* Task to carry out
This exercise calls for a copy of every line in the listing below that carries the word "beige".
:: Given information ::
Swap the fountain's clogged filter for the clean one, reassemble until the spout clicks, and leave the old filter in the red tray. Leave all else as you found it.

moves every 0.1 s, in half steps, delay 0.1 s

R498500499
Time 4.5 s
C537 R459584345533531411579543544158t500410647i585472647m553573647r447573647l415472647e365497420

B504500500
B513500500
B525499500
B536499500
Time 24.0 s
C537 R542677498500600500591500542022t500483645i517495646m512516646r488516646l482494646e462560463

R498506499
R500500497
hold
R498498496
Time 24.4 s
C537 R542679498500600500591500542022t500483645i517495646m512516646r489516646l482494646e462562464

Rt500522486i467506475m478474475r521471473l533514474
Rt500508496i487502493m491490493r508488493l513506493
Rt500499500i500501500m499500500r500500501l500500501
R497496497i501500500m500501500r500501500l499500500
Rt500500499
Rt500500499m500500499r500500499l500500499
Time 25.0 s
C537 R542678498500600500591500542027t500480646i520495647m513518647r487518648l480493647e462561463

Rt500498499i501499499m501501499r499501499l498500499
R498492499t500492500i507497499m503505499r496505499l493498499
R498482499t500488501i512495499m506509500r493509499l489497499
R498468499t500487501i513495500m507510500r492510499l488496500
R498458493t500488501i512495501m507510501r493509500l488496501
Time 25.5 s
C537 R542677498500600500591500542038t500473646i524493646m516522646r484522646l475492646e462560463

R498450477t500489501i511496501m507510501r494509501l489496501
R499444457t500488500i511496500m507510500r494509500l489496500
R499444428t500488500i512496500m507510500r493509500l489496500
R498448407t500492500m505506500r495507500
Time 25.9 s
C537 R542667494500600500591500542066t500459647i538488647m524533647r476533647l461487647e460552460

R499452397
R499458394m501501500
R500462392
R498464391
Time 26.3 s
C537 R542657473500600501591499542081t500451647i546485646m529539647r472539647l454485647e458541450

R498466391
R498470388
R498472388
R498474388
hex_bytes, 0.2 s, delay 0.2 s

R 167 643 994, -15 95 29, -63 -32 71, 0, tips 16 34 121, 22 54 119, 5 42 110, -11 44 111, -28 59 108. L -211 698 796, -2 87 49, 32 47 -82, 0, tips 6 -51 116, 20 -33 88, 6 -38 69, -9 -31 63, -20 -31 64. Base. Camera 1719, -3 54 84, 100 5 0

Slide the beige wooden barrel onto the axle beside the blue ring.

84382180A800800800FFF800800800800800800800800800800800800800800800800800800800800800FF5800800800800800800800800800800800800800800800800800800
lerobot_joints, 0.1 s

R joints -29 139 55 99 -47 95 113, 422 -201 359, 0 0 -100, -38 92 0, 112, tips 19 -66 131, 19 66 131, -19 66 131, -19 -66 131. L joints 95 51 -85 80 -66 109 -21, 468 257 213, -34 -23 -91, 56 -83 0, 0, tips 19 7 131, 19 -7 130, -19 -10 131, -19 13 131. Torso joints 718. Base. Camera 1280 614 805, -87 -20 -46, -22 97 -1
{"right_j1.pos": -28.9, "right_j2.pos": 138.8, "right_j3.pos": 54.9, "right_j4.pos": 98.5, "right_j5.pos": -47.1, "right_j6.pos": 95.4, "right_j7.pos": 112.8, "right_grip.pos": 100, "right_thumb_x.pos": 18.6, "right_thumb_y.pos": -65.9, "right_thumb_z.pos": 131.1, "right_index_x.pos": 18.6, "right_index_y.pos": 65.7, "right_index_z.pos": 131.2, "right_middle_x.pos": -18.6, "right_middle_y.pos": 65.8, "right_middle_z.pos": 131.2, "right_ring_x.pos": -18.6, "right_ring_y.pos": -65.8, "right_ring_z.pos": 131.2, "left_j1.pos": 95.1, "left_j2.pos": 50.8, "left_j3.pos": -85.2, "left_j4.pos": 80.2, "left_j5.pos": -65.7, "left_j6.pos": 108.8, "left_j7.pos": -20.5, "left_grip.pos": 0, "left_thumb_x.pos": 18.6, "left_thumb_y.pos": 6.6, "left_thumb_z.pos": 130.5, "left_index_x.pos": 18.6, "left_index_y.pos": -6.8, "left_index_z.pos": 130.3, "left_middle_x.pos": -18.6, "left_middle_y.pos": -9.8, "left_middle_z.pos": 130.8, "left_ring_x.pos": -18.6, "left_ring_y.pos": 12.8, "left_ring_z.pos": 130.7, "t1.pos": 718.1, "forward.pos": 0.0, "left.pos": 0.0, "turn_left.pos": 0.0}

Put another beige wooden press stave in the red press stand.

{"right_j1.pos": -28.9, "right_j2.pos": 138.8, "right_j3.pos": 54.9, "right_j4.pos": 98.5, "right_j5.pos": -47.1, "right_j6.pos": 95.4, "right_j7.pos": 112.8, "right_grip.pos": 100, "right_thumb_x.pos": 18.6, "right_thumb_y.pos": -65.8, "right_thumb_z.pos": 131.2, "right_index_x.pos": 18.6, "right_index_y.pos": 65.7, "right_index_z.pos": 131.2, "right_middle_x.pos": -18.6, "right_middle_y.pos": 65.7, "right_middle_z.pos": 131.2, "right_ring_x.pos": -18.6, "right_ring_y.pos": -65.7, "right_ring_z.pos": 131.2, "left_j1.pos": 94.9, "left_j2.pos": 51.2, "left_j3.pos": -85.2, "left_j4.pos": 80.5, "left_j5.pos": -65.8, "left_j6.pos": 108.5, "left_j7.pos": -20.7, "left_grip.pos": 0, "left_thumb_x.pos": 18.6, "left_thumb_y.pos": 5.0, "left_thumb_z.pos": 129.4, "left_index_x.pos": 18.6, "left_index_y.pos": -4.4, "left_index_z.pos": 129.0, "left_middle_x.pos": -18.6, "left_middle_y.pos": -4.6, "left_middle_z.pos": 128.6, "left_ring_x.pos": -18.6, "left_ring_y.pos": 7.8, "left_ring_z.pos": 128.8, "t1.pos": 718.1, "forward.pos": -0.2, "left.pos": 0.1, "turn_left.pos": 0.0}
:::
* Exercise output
Slide the beige wooden barrel onto the axle beside the blue ring.
Put another beige wooden press stave in the red press stand.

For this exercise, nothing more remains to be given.